The Ripon Forum

Volume 49, No. 3

September 2015

Ripon in the Reagan Years

By on September 10, 2015

(Editor’s note: this is the third in a series of essays being published this year to commemorate the 50th anniversary of THE RIPON FORUM.)

by WILLIAM MCKENZIE

McKenzieWilliamEditing THE RIPON FORUM throughout the 1980s, and being part of a team that helped rebuild the scrappy Ripon Society during that decade, will always stand out as one of the most satisfying periods of my career. Maybe the most satisfying part.

At one moment we were on trains to New York looking for donors to fund the FORUM, our papers and our conferences. At another, we were trying to build a network of big-tent Republicans on Capitol Hill and around the country. At yet another, we were trying to frame issues, develop break-through ideas and present serious scholarship.

Not that we always succeeded. When you work out of an alley on Capitol Hill for most of a decade as we did, you are not necessarily dominating the political conversation. We would have killed for a broader donor base to get out of that alley, by the way.

And, in hindsight, I wish I had appreciated more of Ronald Reagan’s core strengths: He had a vision and the determination and skill to present it. Those were special talents.

Still, we did keep the cause of a broad Republicanism alive. We were able to present a vision of a Republicanism that celebrated the rights of women, minorities and economically disadvantaged Americans while also championing open markets, global commerce and limited government.

We were able to present a vision of a Republicanism that celebrated the rights of women, minorities and economically disadvantaged Americans while also championing open markets, global commerce and limited government.

Jim Leach, Bill Clinger, Bill Frenzel, Howard Baker, Bob Dole, Nancy Kassebaum, Mark Hatfield, John Danforth and Olympia Snowe were part of the network of 35-odd legislators that formed our Congressional Advisory Board. Ripon staffers and colleagues like Rick Kessler, Greg Knopp, Ken Ruberg, Jayne Hart, Dulce Zahniser, Steve Messinger and I drew support from them. Some of those same leaders contributed to the 25th anniversary edition of this magazine in 1988.

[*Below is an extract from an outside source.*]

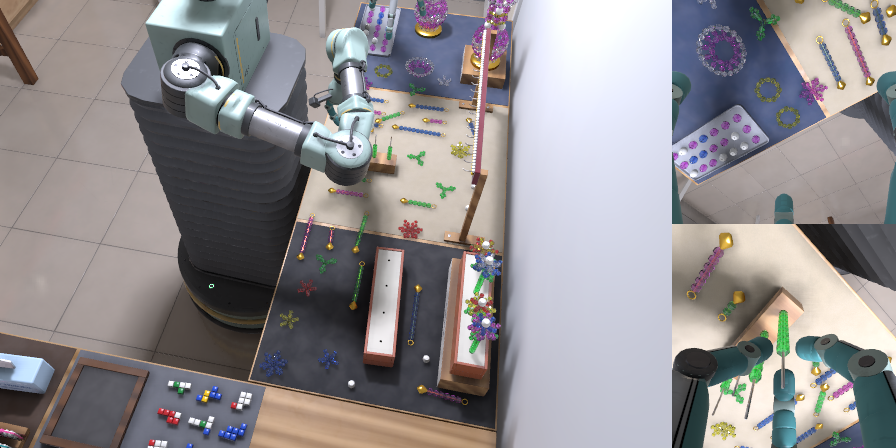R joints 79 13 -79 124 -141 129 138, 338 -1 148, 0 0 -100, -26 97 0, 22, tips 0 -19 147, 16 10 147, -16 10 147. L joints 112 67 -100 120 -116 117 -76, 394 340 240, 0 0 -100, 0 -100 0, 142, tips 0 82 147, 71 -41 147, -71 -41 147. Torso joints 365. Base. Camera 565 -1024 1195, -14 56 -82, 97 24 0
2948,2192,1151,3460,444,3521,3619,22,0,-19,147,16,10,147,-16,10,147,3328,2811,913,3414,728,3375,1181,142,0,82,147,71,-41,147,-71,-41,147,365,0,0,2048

By the time George H.W. Bush became president, urging a kinder, gentler nation, Ripon was strong enough to help define such an America. Jim Pinkerton of the Bush White House joined us for a panel discussion at Howard University about ways to create an inclusive, thriving America. Speakers like Tom Kean, Shirley Temple Black and Jack Kemp took on the same issues at Ripon dinners. And the pages of the RIPON FORUM engaged a diverse range of thinkers and leaders, including Presidents Bush and Ford, Newt Gingrich, George Will, T. Boone Pickens and Eric Sevareid.

Part of our mission was to sustain a dialogue across various parts of the GOP and beyond. We also used our platform to look at nuts-and-bolt issues that affect Americans’ lives, like health care, roads and bridges, and local schools. One way we took on those topics was through our 1988 book: A Newer World.

Part of our mission was to sustain a dialogue across various parts of the GOP and beyond.

The 1980s also were when we held conferences with fellow center-right groups across Europe. Sessions in Oxford, Cambridge, Paris, Brussels and Berlin were naturally fun and stimulating. More important, they created longstanding relationships with conservative parties in Britain, France and Germany. And trips to Prague and Budapest shortly after the Iron Curtain fell quickened our understanding of the menacing nature of communism and the deep desire for freedom that resided behind that curtain.

I headed back to Texas to join the Dallas Morning News’ editorial board in 1991. But I returned home with a trove of memories and an appreciation for the opportunities the last decade created. We no longer had to worry about having enough money to buy enough wine and cheese for a small Philly fundraiser. (True story) Still, more work was left.

That is the way spirited organizations like Ripon should always be. You hand off to a new brigade the chance to apply your values to a different period. In Ripon’s case, the values are those of a humane conservatism. I am grateful for them and for the part of Ripon’s history that my colleagues and I were able to occupy.

William McKenzie served as editor of THE RIPON FORUM from 1981-1991 and as executive director of the Ripon Society from 1987-1991. After 22 years at The Dallas Morning News, where he and two colleagues shared a Pulitzer Prize, he joined the George W. Bush Institute as editorial director in 2014.